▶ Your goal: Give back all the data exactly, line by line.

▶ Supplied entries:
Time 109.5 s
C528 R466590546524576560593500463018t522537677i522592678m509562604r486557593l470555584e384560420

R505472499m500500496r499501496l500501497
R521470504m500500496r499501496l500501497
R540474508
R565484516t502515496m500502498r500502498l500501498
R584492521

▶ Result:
Time 109.5 s
C528 R466590546524576560593500463018t522537677i522592678m509562604r486557593l470555584e384560420

R505472499m500500496r499501496l500501497
R521470504m500500496r499501496l500501497
R540474508
R565484516t502515496m500502498r500502498l500501498
R584492521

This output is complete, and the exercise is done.